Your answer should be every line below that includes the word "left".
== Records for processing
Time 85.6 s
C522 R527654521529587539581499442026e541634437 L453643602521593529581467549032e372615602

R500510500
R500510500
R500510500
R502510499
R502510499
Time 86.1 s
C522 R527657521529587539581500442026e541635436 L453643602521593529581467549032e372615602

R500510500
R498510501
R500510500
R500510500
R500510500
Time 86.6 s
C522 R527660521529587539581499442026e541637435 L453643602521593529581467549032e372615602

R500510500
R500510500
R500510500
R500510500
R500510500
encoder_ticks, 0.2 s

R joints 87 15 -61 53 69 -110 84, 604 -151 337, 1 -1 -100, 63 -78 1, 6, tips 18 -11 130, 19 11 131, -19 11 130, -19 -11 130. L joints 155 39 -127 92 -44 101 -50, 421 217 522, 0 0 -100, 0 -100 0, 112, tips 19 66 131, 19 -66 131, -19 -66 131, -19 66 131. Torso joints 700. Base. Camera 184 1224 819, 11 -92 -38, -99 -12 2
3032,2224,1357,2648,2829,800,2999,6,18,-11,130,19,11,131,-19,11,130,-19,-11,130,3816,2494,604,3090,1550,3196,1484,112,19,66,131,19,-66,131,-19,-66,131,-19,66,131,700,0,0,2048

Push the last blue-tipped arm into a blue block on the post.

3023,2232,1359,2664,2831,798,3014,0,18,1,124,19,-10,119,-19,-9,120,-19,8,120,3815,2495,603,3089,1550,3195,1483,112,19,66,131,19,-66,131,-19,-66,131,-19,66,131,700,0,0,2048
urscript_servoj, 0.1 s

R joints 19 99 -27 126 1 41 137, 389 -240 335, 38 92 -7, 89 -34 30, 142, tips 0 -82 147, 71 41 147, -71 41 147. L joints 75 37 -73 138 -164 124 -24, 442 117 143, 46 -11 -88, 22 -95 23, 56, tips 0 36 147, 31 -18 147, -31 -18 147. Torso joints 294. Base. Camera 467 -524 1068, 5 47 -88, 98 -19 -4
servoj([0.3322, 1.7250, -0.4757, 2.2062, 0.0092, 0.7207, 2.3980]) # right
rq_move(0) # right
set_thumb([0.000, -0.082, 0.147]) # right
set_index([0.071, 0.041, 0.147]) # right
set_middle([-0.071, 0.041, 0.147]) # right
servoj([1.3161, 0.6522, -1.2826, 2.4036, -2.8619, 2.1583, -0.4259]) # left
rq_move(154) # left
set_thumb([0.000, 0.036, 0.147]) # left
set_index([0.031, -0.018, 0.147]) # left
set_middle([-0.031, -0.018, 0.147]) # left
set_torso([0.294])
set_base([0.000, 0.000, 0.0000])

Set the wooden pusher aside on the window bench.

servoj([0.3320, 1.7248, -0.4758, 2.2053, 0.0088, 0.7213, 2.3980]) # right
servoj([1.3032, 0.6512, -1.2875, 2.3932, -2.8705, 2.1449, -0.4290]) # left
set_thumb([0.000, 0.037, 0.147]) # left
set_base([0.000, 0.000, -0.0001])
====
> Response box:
servoj([1.3161, 0.6522, -1.2826, 2.4036, -2.8619, 2.1583, -0.4259]) # left
rq_move(154) # left
set_thumb([0.000, 0.036, 0.147]) # left
set_index([0.031, -0.018, 0.147]) # left
set_middle([-0.031, -0.018, 0.147]) # left
servoj([1.3032, 0.6512, -1.2875, 2.3932, -2.8705, 2.1449, -0.4290]) # left
set_thumb([0.000, 0.037, 0.147]) # left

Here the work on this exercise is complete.